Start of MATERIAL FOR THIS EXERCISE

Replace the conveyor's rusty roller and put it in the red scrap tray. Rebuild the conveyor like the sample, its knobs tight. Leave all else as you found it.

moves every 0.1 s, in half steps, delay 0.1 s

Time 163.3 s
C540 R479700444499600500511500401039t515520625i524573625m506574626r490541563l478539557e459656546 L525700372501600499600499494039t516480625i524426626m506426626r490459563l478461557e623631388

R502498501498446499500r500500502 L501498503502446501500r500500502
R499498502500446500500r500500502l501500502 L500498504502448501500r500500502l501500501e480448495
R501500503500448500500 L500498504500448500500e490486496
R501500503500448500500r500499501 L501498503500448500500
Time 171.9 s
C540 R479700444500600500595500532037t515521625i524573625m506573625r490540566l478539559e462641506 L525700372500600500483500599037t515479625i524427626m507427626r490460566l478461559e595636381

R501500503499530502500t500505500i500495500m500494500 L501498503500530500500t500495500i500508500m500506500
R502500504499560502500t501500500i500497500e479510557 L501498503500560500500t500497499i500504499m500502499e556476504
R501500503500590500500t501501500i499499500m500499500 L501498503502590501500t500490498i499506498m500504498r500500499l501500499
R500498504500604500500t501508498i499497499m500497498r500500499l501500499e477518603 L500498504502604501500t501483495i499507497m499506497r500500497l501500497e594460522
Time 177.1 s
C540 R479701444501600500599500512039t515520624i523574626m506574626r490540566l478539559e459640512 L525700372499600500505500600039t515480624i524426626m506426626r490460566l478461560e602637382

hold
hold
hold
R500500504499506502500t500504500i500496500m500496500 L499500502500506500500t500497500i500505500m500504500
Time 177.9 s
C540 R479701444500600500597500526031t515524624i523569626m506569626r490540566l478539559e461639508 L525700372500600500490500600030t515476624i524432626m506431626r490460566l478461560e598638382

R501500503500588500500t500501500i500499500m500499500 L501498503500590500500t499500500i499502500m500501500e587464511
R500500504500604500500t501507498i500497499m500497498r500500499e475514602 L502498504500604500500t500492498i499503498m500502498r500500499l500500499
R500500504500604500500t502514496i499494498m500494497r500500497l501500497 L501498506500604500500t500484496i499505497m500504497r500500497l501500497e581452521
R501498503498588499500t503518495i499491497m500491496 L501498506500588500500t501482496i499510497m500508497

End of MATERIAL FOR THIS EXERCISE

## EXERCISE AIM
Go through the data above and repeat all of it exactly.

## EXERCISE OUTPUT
Replace the conveyor's rusty roller and put it in the red scrap tray. Rebuild the conveyor like the sample, its knobs tight. Leave all else as you found it.

moves every 0.1 s, in half steps, delay 0.1 s

Time 163.3 s
C540 R479700444499600500511500401039t515520625i524573625m506574626r490541563l478539557e459656546 L525700372501600499600499494039t516480625i524426626m506426626r490459563l478461557e623631388

R502498501498446499500r500500502 L501498503502446501500r500500502
R499498502500446500500r500500502l501500502 L500498504502448501500r500500502l501500501e480448495
R501500503500448500500 L500498504500448500500e490486496
R501500503500448500500r500499501 L501498503500448500500
Time 171.9 s
C540 R479700444500600500595500532037t515521625i524573625m506573625r490540566l478539559e462641506 L525700372500600500483500599037t515479625i524427626m507427626r490460566l478461559e595636381

R501500503499530502500t500505500i500495500m500494500 L501498503500530500500t500495500i500508500m500506500
R502500504499560502500t501500500i500497500e479510557 L501498503500560500500t500497499i500504499m500502499e556476504
R501500503500590500500t501501500i499499500m500499500 L501498503502590501500t500490498i499506498m500504498r500500499l501500499
R500498504500604500500t501508498i499497499m500497498r500500499l501500499e477518603 L500498504502604501500t501483495i499507497m499506497r500500497l501500497e594460522
Time 177.1 s
C540 R479701444501600500599500512039t515520624i523574626m506574626r490540566l478539559e459640512 L525700372499600500505500600039t515480624i524426626m506426626r490460566l478461560e602637382

hold
hold
hold
R500500504499506502500t500504500i500496500m500496500 L499500502500506500500t500497500i500505500m500504500
Time 177.9 s
C540 R479701444500600500597500526031t515524624i523569626m506569626r490540566l478539559e461639508 L525700372500600500490500600030t515476624i524432626m506431626r490460566l478461560e598638382

R501500503500588500500t500501500i500499500m500499500 L501498503500590500500t499500500i499502500m500501500e587464511
R500500504500604500500t501507498i500497499m500497498r500500499e475514602 L502498504500604500500t500492498i499503498m500502498r500500499l500500499
R500500504500604500500t502514496i499494498m500494497r500500497l501500497 L501498506500604500500t500484496i499505497m500504497r500500497l501500497e581452521
R501498503498588499500t503518495i499491497m500491496 L501498506500588500500t501482496i499510497m500508497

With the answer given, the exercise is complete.